I am currently working on an old project that was not published years ago and we are trying to resurrect it by mixing it with other data.
The project consists of aproximately 100 microarrays from muscle and liver, meassured in the same individuals. One step is to determine which probes can be considered as being expressed or not, and then, determining what are common between both tissues, to go ahead with other steps.
I am not used to working on microarrays but I have developed the following pipeline:
From raw .CEL files, I have incorporated them to an affy object by using the ReadAffy function in bioconductor. Then, I have calculated the Absent/Present call by usin the mas5calls function, say:
Let's call probeset to the ReadAffy object results by incorporating all the .CEL files to it with phenotypic information
probeset.mas5calls <- mas5calls(probeset) exprs_matrix.mas5calls <- exprs(probeset.mas5calls)

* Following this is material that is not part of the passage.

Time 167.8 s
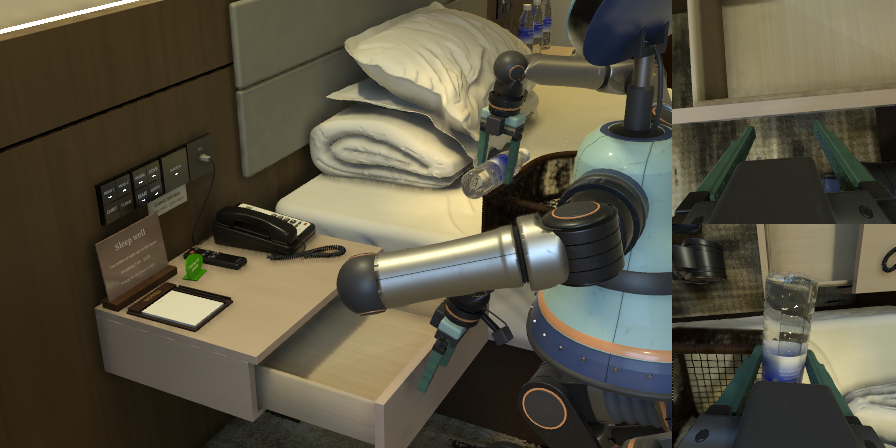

That gives me a matrix with probesets as rows and samples as columns, with a P/M/A code for each probe in each sample, meaning P = Present, or probe expressed, M = Marginal, or probe nearly not expressed, and A = Absent, or probe not expressed.

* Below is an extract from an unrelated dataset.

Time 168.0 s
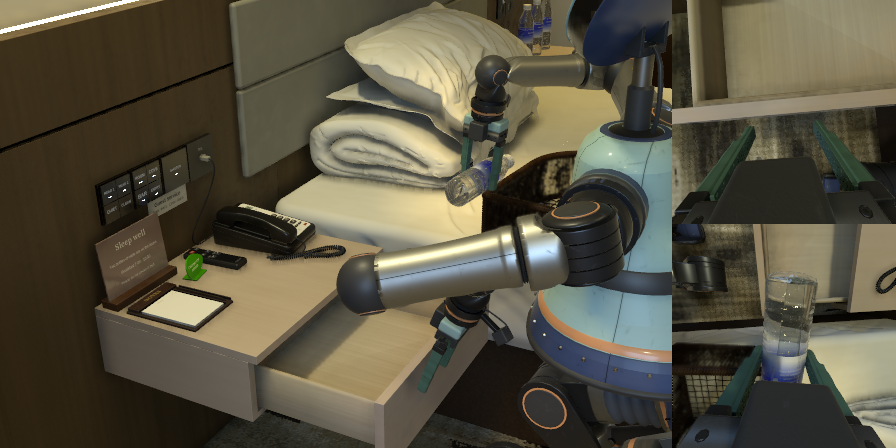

This probe expression estimatiation is done over raw data, no previous normalisation or filtering done, just over raw .CEL files incorporated to an affy object.
Then, I have filtered out the probes, assuming that if there is some A or Absent in any sample, this gene is not expressed and should be discarded.
I have two questions:
Is this approach correct to estimate the expressed probes in a set of .CEL files? starting from raw .CELs and then computing the mas5calls function to them? Should I do any normalisation/filtering prior to that? Are there any other ways to do it? I assume yes, as I checked online, but this was the most straightforward way I found.
When filtering according to P/M/A, just keeping the probe when a P is present for that probe in n samples, which trheshold should I use? Obviously, if I use the most stringent one, say, only taking probes that have a P in all the samples, the amount of probes I get are less, than, say, if I consider just the 50% of samples, or 60/70/80%. Which could be a proper threshold? I have been told about 80-90%, even 100%, but I am not sure about that...
Is there any other function or way to calculate that?